Like ok, let's say you have 3 fleets and you need to micro those 3 fleets to engage an AI enemy. We've implemented the stuff that prevents deathstacks. Now what? Now I micro these 3 fleets to do whatever I would have done originally. One is popping stations, one is escorting transports, and one is patrolling around. If any of them have combat I need to zoom into the system and give them orders, or if it's very simplified, then I'm just clicking poo poo with these mini fleets.

What I'm trying to say is there's just lots of fundamental issues like:
-How involved is the combat going to be
-What is the intended role of fleets and systems and space in taking territory
-What is the desired flow of interactions once a player declares war on someone
-What is the way to get the desired amount of ships / fleets / units in the mix to support that

So I really don't think simply splitting up fleets is the solution. I don't think doomstacks are a problem, and I hate the way people use that word as a pejorative. In some games it's wise to spread out your forces, in some games it's wise to concentrate them, one is not inherently better than the other. It's just a question of whether how it's implemented in the game leads to fun fights or not.

Strudel Man
May 19, 2003
ROME DID NOT HAVE ROBOTS, FUCKWIT
Game needs boarding pods for ships, to make +combat modifiers more useful. One of my favorite things in moo was putting bulrathi in power armor, loading up a cruiser full of assault shuttles, and taking over enemy fleets.

Baronjutter
Dec 31, 2007

"Tiny Trains"

Yeah, alternatively just keep the doom stacks and single decisive battle but make it actually decisive, destroying 99% of the enemy fleet should gain a ton of warscore and let me skip the horrible mop-up phase.

CrazyLoon
Aug 10, 2015

"..."

Strudel Man posted:

Game needs boarding pods for ships, to make +combat modifiers more useful. One of my favorite things in moo was putting bulrathi in power armor, loading up a cruiser full of assault shuttles, and taking over enemy fleets.

TBH, if they replaced fighters/bombers with boarding shuttles, whose AI would specifically target the mostly intact big targets, base their strength/PD resistance on the types of ground armies you have unlocked while keeping the hangars, I'd be a-ok with that.

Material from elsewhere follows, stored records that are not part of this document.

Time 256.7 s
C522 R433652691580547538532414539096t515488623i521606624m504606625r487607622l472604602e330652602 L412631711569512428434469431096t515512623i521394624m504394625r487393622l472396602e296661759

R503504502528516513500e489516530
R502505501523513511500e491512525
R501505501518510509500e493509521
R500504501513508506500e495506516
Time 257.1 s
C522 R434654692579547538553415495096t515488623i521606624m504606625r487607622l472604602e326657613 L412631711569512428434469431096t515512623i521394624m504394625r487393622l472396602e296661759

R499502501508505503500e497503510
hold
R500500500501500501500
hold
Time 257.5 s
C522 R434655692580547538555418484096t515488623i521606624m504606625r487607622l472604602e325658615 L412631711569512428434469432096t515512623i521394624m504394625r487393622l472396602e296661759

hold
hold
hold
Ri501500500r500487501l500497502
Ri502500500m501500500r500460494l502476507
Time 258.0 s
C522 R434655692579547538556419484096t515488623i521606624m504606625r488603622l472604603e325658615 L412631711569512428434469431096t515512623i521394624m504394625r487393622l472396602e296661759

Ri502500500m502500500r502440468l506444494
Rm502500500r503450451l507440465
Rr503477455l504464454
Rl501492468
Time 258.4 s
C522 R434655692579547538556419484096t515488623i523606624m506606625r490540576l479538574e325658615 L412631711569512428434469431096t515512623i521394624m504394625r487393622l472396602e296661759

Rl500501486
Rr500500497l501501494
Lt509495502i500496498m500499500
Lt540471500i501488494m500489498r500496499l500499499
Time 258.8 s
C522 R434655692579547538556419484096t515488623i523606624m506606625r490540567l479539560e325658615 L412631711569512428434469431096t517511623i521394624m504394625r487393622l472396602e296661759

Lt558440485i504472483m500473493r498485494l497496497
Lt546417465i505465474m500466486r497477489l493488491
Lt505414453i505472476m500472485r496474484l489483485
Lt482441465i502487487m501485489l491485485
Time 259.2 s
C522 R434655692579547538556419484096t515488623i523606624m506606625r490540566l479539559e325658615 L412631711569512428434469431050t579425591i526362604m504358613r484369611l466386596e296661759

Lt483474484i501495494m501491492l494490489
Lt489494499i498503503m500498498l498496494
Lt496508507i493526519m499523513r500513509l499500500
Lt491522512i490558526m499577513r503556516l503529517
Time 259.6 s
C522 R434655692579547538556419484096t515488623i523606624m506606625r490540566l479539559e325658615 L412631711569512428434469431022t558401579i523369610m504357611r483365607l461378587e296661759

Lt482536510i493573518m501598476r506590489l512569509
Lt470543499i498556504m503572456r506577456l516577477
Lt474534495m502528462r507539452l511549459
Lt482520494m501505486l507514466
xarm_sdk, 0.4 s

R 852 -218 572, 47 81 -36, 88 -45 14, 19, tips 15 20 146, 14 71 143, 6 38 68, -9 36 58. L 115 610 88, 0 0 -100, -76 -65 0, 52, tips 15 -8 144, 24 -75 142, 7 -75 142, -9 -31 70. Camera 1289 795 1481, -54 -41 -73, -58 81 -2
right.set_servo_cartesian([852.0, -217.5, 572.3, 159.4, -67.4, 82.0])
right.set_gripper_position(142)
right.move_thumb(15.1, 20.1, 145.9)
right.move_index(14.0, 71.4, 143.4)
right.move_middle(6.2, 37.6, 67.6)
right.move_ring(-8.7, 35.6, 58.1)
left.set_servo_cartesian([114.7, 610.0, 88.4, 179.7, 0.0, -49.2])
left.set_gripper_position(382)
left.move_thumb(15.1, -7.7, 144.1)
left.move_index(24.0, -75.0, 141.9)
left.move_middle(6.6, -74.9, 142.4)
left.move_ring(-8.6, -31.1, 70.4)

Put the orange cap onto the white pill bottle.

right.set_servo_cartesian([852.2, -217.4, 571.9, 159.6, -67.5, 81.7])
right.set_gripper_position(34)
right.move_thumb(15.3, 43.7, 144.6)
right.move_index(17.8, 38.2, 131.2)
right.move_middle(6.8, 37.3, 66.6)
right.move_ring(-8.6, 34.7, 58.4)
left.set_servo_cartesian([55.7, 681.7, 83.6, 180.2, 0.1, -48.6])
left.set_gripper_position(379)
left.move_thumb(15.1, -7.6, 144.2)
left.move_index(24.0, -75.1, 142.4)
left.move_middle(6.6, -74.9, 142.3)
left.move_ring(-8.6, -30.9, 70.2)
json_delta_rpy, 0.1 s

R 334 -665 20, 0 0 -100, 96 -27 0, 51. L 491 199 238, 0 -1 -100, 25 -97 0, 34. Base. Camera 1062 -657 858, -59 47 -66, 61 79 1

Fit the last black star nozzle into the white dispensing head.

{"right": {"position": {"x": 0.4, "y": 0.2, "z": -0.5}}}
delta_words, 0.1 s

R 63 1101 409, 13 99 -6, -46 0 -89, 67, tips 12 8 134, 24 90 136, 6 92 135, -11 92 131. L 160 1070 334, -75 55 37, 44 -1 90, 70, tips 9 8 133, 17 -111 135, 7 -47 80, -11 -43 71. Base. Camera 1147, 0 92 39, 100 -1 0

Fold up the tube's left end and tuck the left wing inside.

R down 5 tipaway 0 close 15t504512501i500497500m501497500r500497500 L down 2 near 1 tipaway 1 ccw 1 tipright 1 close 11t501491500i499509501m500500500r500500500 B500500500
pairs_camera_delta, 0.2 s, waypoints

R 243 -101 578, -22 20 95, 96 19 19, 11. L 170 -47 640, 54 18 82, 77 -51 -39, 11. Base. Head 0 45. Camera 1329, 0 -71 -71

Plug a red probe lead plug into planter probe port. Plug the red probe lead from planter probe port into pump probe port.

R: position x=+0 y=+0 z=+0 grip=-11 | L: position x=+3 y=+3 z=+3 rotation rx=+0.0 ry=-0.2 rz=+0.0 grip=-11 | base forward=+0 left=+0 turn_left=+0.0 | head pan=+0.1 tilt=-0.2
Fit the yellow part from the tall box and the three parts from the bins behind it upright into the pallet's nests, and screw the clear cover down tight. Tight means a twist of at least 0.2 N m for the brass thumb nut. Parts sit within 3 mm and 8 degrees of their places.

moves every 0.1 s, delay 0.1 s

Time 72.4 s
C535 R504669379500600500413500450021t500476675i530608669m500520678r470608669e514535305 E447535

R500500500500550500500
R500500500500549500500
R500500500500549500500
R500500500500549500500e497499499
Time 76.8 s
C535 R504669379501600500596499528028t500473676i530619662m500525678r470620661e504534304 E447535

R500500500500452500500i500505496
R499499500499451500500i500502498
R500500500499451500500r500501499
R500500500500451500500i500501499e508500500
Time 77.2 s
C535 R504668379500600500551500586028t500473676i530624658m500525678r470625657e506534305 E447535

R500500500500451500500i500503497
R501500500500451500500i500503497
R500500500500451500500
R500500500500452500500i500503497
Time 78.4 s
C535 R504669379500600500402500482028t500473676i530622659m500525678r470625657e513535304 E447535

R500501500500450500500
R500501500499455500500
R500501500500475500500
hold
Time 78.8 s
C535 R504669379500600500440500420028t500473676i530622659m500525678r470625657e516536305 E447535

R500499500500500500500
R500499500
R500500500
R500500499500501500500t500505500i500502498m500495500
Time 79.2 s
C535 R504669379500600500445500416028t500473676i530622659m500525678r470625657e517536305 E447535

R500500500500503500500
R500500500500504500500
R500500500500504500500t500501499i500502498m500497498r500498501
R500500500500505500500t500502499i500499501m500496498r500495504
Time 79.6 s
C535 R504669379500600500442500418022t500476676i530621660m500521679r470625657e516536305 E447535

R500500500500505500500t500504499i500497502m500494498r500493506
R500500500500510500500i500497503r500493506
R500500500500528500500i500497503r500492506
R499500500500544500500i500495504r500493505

Not sure how IMBA it might be or not, but yea - it'd be a fair punishment for anyone that skimps on point-defense to have their battleships/cruisers get yoinked one by one. Or the dreadnought lol.

spectralent
Oct 1, 2014

Me and the boys poppin' down to the shops

Kimsemus posted:

There is really no way to prevent this, you can just send in separate fleets at once. This is what most RTS games boil down to. The only way around is is perhaps doing EUIV style unit creation where your shipyards/stations can mass crank out more ships and form a new fleet if you have the base of resources/production to continue the fight quickly. That might make it more fun and worthwhile. And buffing defenses in general. Massive investments in hardened defensive/choke systems would be good, which is why my modpack adds so much to defensive options.

I used mods that scaled Citadels/defensive stations to T4 essentially, and then incrementally makes them stronger as the game progresses which mitigates this somewhat.

I think basically every paradox game has some variant of combat width that makes having a massive army only useful for reserves.

Baronjutter
Dec 31, 2007

"Tiny Trains"

No paradox game has taken place in space though where there isn't some narrow mountain pass you're fighting in to limit your combat width. What is combat width in space? What's the bottleneck or restriction? I guess we could make something up. But if the mechanic just breaks up fleets but doesn't make war more interesting what's the point? It's just more micro.

Ainsley McTree
Feb 19, 2004


Baronjutter posted:

No paradox game has taken place in space though where there isn't some narrow mountain pass you're fighting in to limit your combat width. What is combat width in space?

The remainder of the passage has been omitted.